I am using BigQuery, and I need to compute the 25th, 50th, and 75th percentile of a column of a dataset.

For example, how can I get the aforementioned numbers using BigQuery and STANDARD SQL. I have looked at the PERCENT_RANK, RANK, and NTILE functions but I can't seem to crack it.

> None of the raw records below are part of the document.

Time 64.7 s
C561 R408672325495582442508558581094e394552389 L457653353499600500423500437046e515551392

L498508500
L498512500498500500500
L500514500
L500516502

Here's some code that may guide me

Appreciate the help!

Praangrammer
  • 219
  • 1
  • 2
  • 4

3 Answers3

24

Check out APPROX_QUANTILES function in Standard SQL. If you ask for 100 quantiles - you get percentiles. So the query will look like following:

SELECT percentiles[offset(25)], percentiles[offset(50)], percentiles[offset(75)]
FROM (SELECT APPROX_QUANTILES(column, 100) percentiles FROM Table)
Mosha Pasumansky
  • 13,206
  • 5
  • 32
  • 55
  • 1
    Is there a way to get the exact percentile values? It looks like APPROX_QUANTILES's aggregation is approximate... – Hoda Oct 18 '19 at 17:00
8

In case approximate aggregation does not work for you, you might want to use the PERCENTILE_CONT function (though it will use much more memory so it might not work for huge data), e.g. the following example is from here

SELECT
  PERCENTILE_CONT(x, 0) OVER() AS min,
  PERCENTILE_CONT(x, 0.01) OVER() AS percentile1,
  PERCENTILE_CONT(x, 0.5) OVER() AS median,
  PERCENTILE_CONT(x, 0.9) OVER() AS percentile90,
  PERCENTILE_CONT(x, 1) OVER() AS max
FROM UNNEST([0, 3, NULL, 1, 2]) AS x LIMIT 1;

+-----+-------------+--------+--------------+-----+
| min | percentile1 | median | percentile90 | max |
+-----+-------------+--------+--------------+-----+
| 0   | 0.03        | 1.5    | 2.7          | 3   |
+-----+-------------+--------+--------------+-----+
Hoda
  • 280
  • 2
  • 5
  • For the sake of completeness, this shows to use 'PERCENTILE_CONT' as aggregate function: https://stackoverflow.com/a/45579962/7224607 – arielhasidim Oct 07 '22 at 14:02
-1

You could get a fine-grain percentile profiling using the code below.

  SELECT
  offset + 1 AS percentile,
  value AS percentile_value,
  FROM UNNEST(( 
    SELECT 
      APPROX_QUANTILES(value, 100) as percentile_value,
    FROM data_set
  )) AS percentile_value  WITH OFFSET as offset

Then you could get any percentile as needed.

Hui Zheng
  • 2,394
  • 1
  • 14
  • 18